Dua Tahun Tak Mendapat Pupuk Bersubsidi, Warga Kecewa

(POSTKOTAPONTIANAK.COM)

JEMBER-Malam itu, sekitar pukul 19.30 Wib, puluhan petani Dusun Muneng Timur, Desa Mayangan, Kecamatan Gumukmas, Kabupaten Jember

Sejumlah Petani Saat Mengikuti Temu Tani Di Musolla Warga Setempat. (foto:dok SN)
Sejumlah Petani Saat Mengikuti Temu Tani Di Musolla Warga Setempat. (foto:dok SN)

berkumpul di sebuah surau milik warga setempat. Sebagian mereka duduk-duduk diserambi, sembari menunggu beberapa petani lain yang masih belum datang.

Selasa 17 Maret 2015 lalu, suasana di musholla itu mulanya berlangsung tenang. Ruangan ditata sedimikian rupa hingga menyerupai masjid, karpet berbentuk sajadah tertata memanjang, diserambi depan lantainya dilapisi karpet merah yang nampak usang. Namun paska petani menyampaikan uneg-uneg tentang kelangkaan pupuk bersubsidi, tiba-tiba suasana terasa memanas.
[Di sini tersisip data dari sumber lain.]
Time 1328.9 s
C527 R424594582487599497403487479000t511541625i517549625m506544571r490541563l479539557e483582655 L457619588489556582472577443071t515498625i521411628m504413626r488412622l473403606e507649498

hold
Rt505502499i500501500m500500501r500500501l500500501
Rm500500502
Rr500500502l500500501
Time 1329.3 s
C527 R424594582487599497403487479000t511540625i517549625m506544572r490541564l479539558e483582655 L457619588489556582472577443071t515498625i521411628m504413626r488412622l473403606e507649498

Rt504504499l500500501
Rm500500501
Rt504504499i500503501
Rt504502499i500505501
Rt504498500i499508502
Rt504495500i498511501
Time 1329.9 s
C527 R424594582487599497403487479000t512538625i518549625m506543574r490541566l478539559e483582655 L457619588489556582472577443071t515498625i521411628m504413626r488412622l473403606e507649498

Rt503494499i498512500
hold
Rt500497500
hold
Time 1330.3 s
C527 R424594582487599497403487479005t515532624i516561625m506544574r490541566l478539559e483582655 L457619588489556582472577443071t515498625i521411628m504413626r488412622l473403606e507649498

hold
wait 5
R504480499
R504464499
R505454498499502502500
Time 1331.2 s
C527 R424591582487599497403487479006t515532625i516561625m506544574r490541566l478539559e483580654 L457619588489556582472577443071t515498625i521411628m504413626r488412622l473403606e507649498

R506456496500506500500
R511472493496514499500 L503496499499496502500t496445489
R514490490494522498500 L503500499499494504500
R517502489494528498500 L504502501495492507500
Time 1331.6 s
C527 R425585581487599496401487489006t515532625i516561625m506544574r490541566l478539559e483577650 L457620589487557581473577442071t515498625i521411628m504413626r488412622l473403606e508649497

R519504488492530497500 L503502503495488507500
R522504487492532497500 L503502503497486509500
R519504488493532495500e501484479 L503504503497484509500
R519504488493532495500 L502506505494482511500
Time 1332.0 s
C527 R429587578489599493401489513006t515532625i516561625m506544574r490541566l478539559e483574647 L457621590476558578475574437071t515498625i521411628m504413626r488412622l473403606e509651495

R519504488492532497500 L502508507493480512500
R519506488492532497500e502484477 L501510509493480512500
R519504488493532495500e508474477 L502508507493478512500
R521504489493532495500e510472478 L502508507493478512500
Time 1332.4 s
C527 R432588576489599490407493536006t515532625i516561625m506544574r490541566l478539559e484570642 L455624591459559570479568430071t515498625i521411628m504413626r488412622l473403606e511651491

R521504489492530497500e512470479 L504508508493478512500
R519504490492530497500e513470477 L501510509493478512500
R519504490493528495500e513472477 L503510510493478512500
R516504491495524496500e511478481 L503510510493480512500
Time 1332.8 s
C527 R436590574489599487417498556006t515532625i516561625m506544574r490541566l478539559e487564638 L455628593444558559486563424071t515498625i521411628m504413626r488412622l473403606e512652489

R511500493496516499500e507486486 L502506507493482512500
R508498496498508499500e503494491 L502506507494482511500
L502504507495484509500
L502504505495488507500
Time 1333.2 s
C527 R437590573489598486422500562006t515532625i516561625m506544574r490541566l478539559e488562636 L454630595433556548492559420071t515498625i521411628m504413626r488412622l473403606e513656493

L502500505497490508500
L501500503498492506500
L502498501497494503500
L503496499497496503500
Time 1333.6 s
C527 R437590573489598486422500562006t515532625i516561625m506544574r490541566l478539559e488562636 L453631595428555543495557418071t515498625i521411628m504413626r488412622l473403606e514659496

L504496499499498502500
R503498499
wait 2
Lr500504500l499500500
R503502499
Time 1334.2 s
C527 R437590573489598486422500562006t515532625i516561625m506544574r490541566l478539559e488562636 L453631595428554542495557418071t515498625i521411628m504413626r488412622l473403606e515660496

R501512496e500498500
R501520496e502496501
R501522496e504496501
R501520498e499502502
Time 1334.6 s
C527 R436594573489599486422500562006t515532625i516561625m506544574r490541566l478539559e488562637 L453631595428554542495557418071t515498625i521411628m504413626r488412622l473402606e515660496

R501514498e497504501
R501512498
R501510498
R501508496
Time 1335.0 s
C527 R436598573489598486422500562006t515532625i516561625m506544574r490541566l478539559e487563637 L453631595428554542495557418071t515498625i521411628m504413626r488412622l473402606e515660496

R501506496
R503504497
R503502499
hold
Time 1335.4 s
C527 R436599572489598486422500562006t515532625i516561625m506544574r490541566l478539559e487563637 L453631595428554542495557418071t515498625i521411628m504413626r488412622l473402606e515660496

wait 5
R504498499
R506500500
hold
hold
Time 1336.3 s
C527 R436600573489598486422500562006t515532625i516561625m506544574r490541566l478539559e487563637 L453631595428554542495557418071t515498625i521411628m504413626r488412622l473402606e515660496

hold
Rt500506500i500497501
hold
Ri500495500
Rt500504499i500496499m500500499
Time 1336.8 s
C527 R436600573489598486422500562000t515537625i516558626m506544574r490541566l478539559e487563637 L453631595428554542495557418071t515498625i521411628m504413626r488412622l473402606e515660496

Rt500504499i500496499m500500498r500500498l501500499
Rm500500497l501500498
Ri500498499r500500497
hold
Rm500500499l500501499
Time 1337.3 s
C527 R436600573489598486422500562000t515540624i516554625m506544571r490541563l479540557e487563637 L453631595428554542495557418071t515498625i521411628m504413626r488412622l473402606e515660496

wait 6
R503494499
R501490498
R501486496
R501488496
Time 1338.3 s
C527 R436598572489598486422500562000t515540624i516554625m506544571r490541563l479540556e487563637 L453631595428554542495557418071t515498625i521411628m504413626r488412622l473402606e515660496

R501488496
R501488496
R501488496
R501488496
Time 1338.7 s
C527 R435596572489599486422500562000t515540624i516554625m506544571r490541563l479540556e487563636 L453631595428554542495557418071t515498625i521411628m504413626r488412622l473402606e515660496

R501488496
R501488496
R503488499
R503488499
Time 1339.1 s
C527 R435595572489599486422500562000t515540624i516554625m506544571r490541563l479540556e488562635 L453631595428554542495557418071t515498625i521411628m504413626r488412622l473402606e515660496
Suparman, salah seorang tokoh masyarakat, memulai rapat tersebut dengan agenda penyegaran Kelompok Tani Muneng Makmur I.Baru kemudian, sesi tanya jawab dibuka seusai pengurus lama telah diganti dengan sejumlah pengurus baru. Hadir dalam kesempatan itu, beberapa pemangku kepentingan, yaitu Kepala Desa Mayangan, Sulimah, Perwakilan UPT Pertanian Laksono dan Didik Triyanati, perwakilan Koramil Gumumkmas, Andik, serta pemilik kios resmi pupuk bersunsidi, Holil.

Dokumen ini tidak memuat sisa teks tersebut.